Zhang Bingtao, Zou Yan, Yuan Zixuan, Jiang Kun, Zhang Zhaoxiang, Chen Shujuan, Zhou Xiaoming, Wu Qi, Zhang Xin
Department of Neurosurgery, Nanjing Jinling Hospital, Affiliated Hospital of Medical School, Nanjing University, Nanjing, China.
Department of Neurosurgery, Jiangsu Province Hospital of Chinese Medicine, Affiliated Hospital of Nanjing University of Chinese Medicine, Nanjing, China.
Front Immunol. 2024 Nov 26;15:1485222. doi: 10.3389/fimmu.2024.1485222. eCollection 2024.
Cardiovascular and cerebrovascular diseases have surpassed cancer as significant global health challenges, which mainly include atherosclerosis, myocardial infarction, hemorrhagic stroke and ischemia stroke.

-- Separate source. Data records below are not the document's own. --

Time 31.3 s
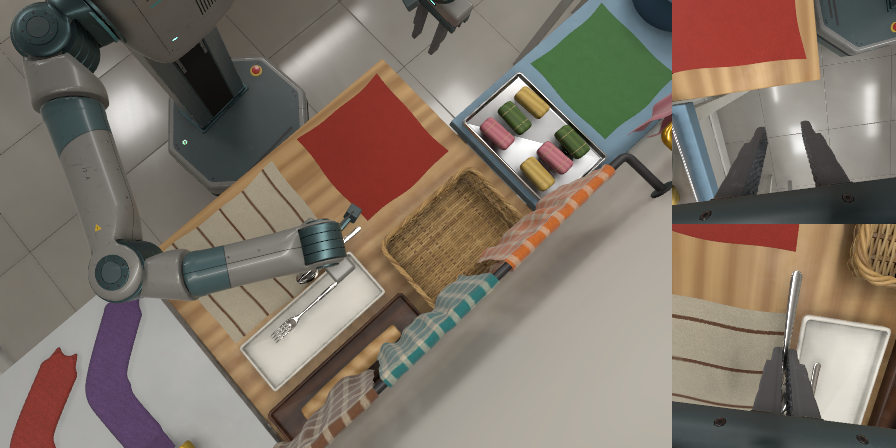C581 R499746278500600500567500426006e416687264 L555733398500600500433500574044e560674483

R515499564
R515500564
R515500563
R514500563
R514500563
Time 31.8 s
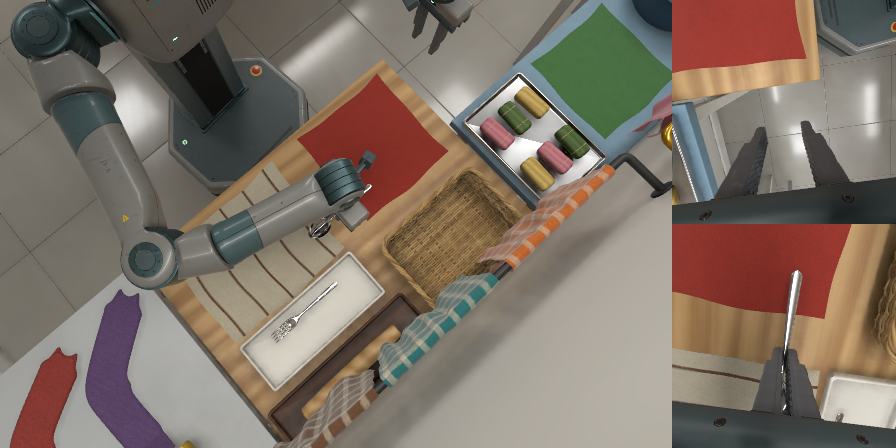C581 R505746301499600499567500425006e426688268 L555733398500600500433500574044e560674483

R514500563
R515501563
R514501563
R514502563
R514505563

The inflammatory response immediately following these diseases profoundly impacts patient prognosis and recovery. Efficient resolution of inflammation is crucial not only for halting the inflammatory process but also for restoring tissue homeostasis. Efferocytosis, the phagocytic clearance of dying cells by phagocytes, especially microglia and macrophages, plays a critical role in this resolution process. Upon tissue injury, phagocytes are recruited to the site of damage where they engulf and clear dying cells through efferocytosis. Efferocytosis suppresses the secretion of pro-inflammatory cytokines, stimulates the production of anti-inflammatory cytokines, modulates the phenotype of microglia and macrophages, accelerates the resolution of inflammation, and promotes tissue repair. It involves three main stages: recognition, engulfment, and degradation of dying cells. Optimal removal of apoptotic cargo by phagocytes requires finely tuned machinery and associated modifications. Key molecules in efferocytosis, such as 'Find-me signals', 'Eat-me signals', and 'Don't eat-me signals', have been shown to enhance efferocytosis following cardiovascular and cerebrovascular diseases. Moreover, various additional molecules, pathways, and mitochondrial metabolic processes have been identified to enhance prognosis and outcomes via efferocytosis in diverse experimental models. Impaired efferocytosis can lead to inflammation-associated pathologies and prolonged recovery periods. Therefore, this review consolidates current understanding of efferocytosis mechanisms and its application in cardiovascular and cerebrovascular diseases, proposing future research directions.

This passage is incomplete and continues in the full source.